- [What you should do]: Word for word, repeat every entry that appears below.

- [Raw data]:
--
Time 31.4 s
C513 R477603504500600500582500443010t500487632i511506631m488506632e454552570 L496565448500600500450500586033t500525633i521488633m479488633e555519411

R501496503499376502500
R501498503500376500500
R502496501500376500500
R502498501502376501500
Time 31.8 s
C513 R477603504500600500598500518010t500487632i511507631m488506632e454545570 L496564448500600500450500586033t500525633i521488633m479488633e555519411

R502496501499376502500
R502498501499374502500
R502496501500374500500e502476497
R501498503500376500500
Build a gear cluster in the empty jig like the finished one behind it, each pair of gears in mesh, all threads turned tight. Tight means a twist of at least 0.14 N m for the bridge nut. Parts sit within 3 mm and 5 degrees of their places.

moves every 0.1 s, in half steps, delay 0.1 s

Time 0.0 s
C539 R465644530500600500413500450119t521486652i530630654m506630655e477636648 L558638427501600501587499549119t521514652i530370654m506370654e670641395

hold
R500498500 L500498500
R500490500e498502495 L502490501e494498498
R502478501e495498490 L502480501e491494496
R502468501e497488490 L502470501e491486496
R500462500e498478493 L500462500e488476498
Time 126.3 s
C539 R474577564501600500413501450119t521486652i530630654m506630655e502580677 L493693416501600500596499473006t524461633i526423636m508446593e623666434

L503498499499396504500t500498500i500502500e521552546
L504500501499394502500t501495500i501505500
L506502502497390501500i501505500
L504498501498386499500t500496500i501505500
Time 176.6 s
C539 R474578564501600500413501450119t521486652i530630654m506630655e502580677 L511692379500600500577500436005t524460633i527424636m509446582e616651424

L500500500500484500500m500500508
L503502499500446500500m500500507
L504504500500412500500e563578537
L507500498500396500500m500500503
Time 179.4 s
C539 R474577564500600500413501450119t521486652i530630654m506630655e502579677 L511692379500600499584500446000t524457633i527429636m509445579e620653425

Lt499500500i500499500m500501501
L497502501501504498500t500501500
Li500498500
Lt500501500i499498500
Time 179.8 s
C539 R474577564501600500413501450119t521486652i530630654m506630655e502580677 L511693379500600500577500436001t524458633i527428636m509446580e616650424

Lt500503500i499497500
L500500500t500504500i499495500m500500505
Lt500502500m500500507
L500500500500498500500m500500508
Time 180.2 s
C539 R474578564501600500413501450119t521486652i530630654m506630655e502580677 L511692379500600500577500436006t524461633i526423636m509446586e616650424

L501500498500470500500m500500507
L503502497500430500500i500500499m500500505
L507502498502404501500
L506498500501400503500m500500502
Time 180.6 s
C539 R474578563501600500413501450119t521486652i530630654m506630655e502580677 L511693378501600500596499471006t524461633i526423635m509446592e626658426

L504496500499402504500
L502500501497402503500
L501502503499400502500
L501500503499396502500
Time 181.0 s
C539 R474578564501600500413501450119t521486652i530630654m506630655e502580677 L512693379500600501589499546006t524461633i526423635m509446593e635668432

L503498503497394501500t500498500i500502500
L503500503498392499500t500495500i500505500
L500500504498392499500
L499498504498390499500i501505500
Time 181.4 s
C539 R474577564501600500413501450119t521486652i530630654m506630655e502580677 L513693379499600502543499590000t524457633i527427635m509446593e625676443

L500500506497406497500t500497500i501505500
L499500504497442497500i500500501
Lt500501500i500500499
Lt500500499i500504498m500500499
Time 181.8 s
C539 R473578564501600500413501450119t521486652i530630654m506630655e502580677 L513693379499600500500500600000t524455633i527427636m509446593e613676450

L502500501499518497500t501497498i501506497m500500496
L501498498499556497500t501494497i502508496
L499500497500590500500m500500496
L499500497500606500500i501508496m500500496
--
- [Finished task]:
Time 31.4 s
C513 R477603504500600500582500443010t500487632i511506631m488506632e454552570 L496565448500600500450500586033t500525633i521488633m479488633e555519411

R501496503499376502500
R501498503500376500500
R502496501500376500500
R502498501502376501500
Time 31.8 s
C513 R477603504500600500598500518010t500487632i511507631m488506632e454545570 L496564448500600500450500586033t500525633i521488633m479488633e555519411

R502496501499376502500
R502498501499374502500
R502496501500374500500e502476497
R501498503500376500500
Build a gear cluster in the empty jig like the finished one behind it, each pair of gears in mesh, all threads turned tight. Tight means a twist of at least 0.14 N m for the bridge nut. Parts sit within 3 mm and 5 degrees of their places.

moves every 0.1 s, in half steps, delay 0.1 s

Time 0.0 s
C539 R465644530500600500413500450119t521486652i530630654m506630655e477636648 L558638427501600501587499549119t521514652i530370654m506370654e670641395

hold
R500498500 L500498500
R500490500e498502495 L502490501e494498498
R502478501e495498490 L502480501e491494496
R502468501e497488490 L502470501e491486496
R500462500e498478493 L500462500e488476498
Time 126.3 s
C539 R474577564501600500413501450119t521486652i530630654m506630655e502580677 L493693416501600500596499473006t524461633i526423636m508446593e623666434

L503498499499396504500t500498500i500502500e521552546
L504500501499394502500t501495500i501505500
L506502502497390501500i501505500
L504498501498386499500t500496500i501505500
Time 176.6 s
C539 R474578564501600500413501450119t521486652i530630654m506630655e502580677 L511692379500600500577500436005t524460633i527424636m509446582e616651424

L500500500500484500500m500500508
L503502499500446500500m500500507
L504504500500412500500e563578537
L507500498500396500500m500500503
Time 179.4 s
C539 R474577564500600500413501450119t521486652i530630654m506630655e502579677 L511692379500600499584500446000t524457633i527429636m509445579e620653425

Lt499500500i500499500m500501501
L497502501501504498500t500501500
Li500498500
Lt500501500i499498500
Time 179.8 s
C539 R474577564501600500413501450119t521486652i530630654m506630655e502580677 L511693379500600500577500436001t524458633i527428636m509446580e616650424

Lt500503500i499497500
L500500500t500504500i499495500m500500505
Lt500502500m500500507
L500500500500498500500m500500508
Time 180.2 s
C539 R474578564501600500413501450119t521486652i530630654m506630655e502580677 L511692379500600500577500436006t524461633i526423636m509446586e616650424

L501500498500470500500m500500507
L503502497500430500500i500500499m500500505
L507502498502404501500
L506498500501400503500m500500502
Time 180.6 s
C539 R474578563501600500413501450119t521486652i530630654m506630655e502580677 L511693378501600500596499471006t524461633i526423635m509446592e626658426

L504496500499402504500
L502500501497402503500
L501502503499400502500
L501500503499396502500
Time 181.0 s
C539 R474578564501600500413501450119t521486652i530630654m506630655e502580677 L512693379500600501589499546006t524461633i526423635m509446593e635668432

L503498503497394501500t500498500i500502500
L503500503498392499500t500495500i500505500
L500500504498392499500
L499498504498390499500i501505500
Time 181.4 s
C539 R474577564501600500413501450119t521486652i530630654m506630655e502580677 L513693379499600502543499590000t524457633i527427635m509446593e625676443

L500500506497406497500t500497500i501505500
L499500504497442497500i500500501
Lt500501500i500500499
Lt500500499i500504498m500500499
Time 181.8 s
C539 R473578564501600500413501450119t521486652i530630654m506630655e502580677 L513693379499600500500500600000t524455633i527427636m509446593e613676450

L502500501499518497500t501497498i501506497m500500496
L501498498499556497500t501494497i502508496
L499500497500590500500m500500496
L499500497500606500500i501508496m500500496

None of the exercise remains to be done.